You can read more about Geocoding process using python — check out the full guide on this page

Study case scenario

Deciding on a retail site location is one of the most critical decisions a business must make. The success of the store depends on many factors related to location and demographics, such as access to potential and existing customers, visibility in its neighborhood, and appeal to its targeted audience, as well as wider demographics to catch potential consumers. we as an analyst who will prepare geographic and demographic data for use in support of a high-end bicycle retail site location and consultation service.

The Dataset

We will use RetailSiteStudy.gdb that contains:

Bike Stations—a point feature class showing bike stations (Source: City of Houston)
Existing Bike Lanes—a line feature class of existing bike lanes (Source: City of Houston)
Proposed Bike Lanes—a line feature class of proposed bike lanes (Source: City of Houston)
Commercial Land Use—a polygon feature class derived from a large land-use dataset (Source: City of Houston)
Census Block Demographics—a polygon feature class of census block groups in the city of Houston (Source: City of Houston)
Median household income (2010 census)—a table le that contains median household income values at the census block level for the city of Houston (Source: US Census Bureau, City of Houston)
Roads—a line feature class (Source: City of Houston)
retail_site_prospects—a text le that contains a compiled list of commercial properties.

Joining table

US Census data is a reliable and helpful resource for any research project that involves looking at demographic data and is collected with geographic detail that ranges from fine to general granularity. Almost all the data is stored as values in tables and not geoenabled. However, we can perform several steps to turn this data into a map.

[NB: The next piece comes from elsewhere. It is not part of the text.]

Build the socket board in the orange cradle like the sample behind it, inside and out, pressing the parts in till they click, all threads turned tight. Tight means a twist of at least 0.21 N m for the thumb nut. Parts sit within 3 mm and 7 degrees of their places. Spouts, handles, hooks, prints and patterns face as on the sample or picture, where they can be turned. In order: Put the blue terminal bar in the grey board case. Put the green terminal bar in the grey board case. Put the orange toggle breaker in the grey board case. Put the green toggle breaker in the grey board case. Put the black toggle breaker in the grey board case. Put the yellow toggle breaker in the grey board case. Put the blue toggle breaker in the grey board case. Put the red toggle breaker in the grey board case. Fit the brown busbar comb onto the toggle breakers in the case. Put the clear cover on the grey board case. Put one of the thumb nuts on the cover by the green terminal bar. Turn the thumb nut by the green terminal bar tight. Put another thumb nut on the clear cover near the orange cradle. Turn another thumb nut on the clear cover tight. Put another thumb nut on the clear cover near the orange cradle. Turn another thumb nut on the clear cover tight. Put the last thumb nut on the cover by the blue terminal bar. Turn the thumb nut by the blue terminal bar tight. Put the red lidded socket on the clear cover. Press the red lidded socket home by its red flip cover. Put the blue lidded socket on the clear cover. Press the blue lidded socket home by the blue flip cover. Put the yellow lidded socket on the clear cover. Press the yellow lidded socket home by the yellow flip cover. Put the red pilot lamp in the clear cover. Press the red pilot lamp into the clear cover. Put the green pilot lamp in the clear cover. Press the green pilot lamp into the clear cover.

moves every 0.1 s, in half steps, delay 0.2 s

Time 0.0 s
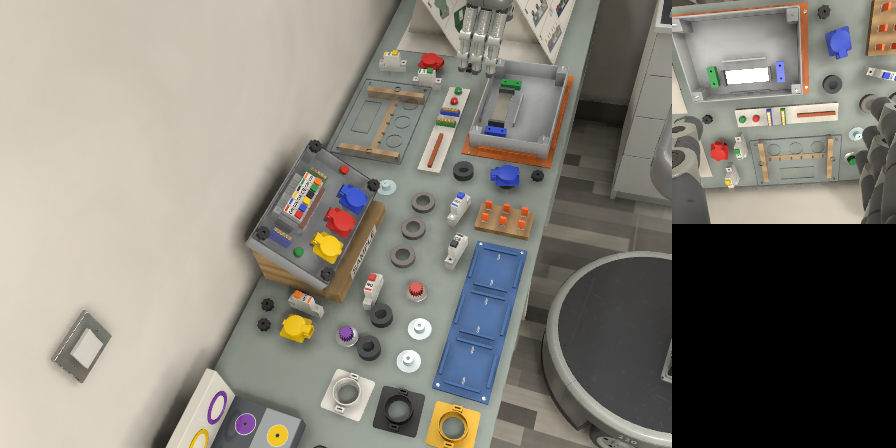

From Median household income table, first we can examine the columns GEOID and Median_HHI. The GEOID name is a standard identifier that the US Census Bureau provides to identify census blocks (a division of a census tract). The Median_HHI column represents median household income (in US dollars). This will be one factor in our decision-making process to determine a potential site for a retail location.

By using GEOID, we can join it to the city of Houston census block layer to make the information spatial. To do this we can go to attribute table pane options menu, point to Joins and Relates, and click Add Join.

drawing

Symbolize using graduated colors

With median household income added for each census block, we will now visualize the median household income with graduated colors on the map. This will be one factor of consideration when doing the analysis for prospecting a retail site location.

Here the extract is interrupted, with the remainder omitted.